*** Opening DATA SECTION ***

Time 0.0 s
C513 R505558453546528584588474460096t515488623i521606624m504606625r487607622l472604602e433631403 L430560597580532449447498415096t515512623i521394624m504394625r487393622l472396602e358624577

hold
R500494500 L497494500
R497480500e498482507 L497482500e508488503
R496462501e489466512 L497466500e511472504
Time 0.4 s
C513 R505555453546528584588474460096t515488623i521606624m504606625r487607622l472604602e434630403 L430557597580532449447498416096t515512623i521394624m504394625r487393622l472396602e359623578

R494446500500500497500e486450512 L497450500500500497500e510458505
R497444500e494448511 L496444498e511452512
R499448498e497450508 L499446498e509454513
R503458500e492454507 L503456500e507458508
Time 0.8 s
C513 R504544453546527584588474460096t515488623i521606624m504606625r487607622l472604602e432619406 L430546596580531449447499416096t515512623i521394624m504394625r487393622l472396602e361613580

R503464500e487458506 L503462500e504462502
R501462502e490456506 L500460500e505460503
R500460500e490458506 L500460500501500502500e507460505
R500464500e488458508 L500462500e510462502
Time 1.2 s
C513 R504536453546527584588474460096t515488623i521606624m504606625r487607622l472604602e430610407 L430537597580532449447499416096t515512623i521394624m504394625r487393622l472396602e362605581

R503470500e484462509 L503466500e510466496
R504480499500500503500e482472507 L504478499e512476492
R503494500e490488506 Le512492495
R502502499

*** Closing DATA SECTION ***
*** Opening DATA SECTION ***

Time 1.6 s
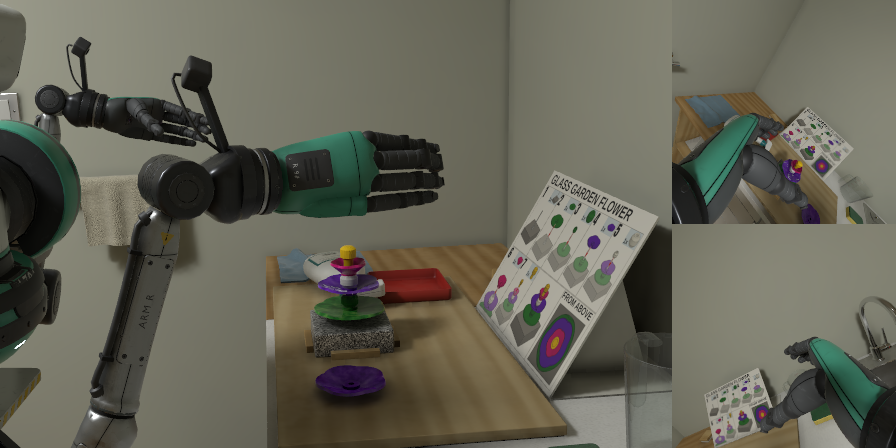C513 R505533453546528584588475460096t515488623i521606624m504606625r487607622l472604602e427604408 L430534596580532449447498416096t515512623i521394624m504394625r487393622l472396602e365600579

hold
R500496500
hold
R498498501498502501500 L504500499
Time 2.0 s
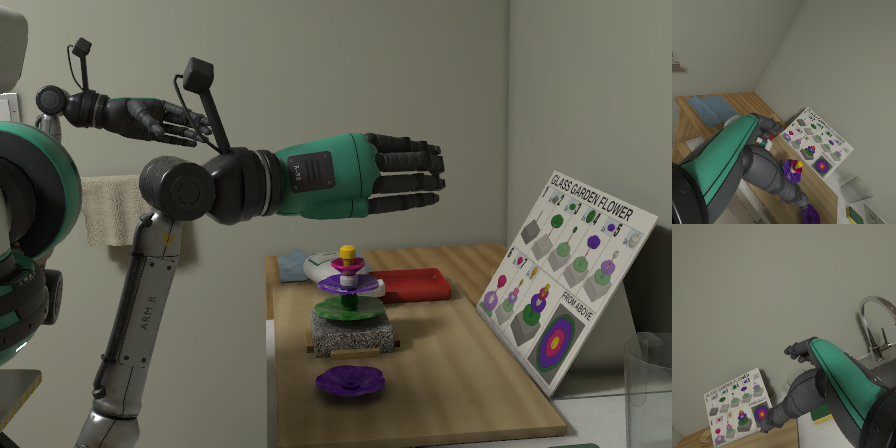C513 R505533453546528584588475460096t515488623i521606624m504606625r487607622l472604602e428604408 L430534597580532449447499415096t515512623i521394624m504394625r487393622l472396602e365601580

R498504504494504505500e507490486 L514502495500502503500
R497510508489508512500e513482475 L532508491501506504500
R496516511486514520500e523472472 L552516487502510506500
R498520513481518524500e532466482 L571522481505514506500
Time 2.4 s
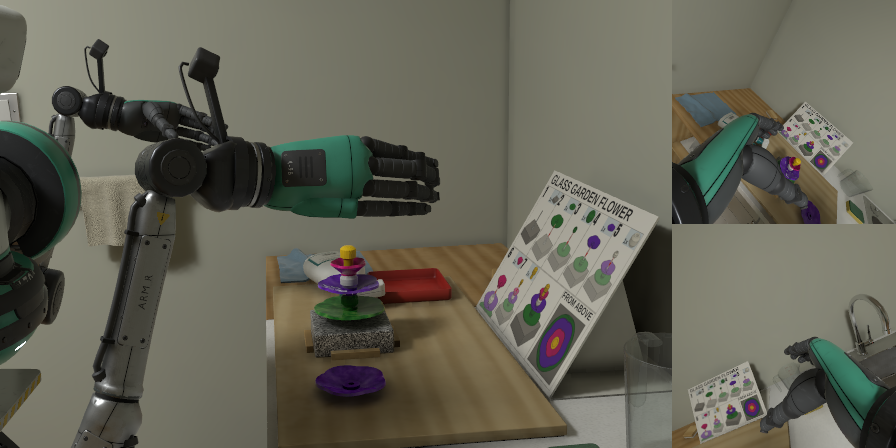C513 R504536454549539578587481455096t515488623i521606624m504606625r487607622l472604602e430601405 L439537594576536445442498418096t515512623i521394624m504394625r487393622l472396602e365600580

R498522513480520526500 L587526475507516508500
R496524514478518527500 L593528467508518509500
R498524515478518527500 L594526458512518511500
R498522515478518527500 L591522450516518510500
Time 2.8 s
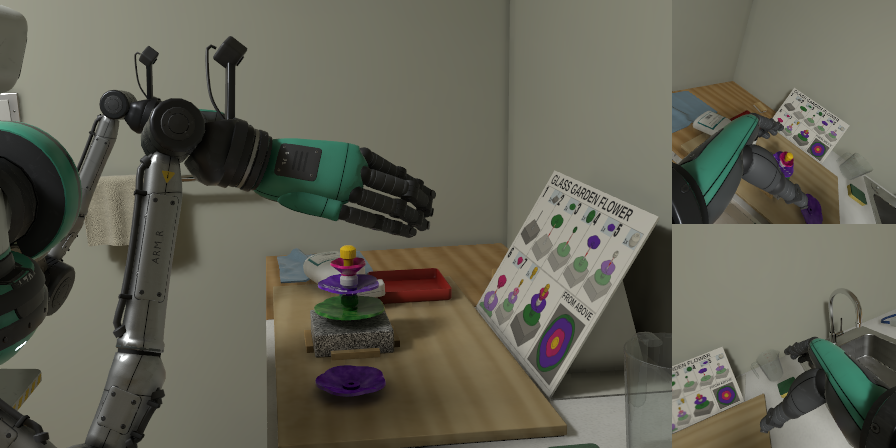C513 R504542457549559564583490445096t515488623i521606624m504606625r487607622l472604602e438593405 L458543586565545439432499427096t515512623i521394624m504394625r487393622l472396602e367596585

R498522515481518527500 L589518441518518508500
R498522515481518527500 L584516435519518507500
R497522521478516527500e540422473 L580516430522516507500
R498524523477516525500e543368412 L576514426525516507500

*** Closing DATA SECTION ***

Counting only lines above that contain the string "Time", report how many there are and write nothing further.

8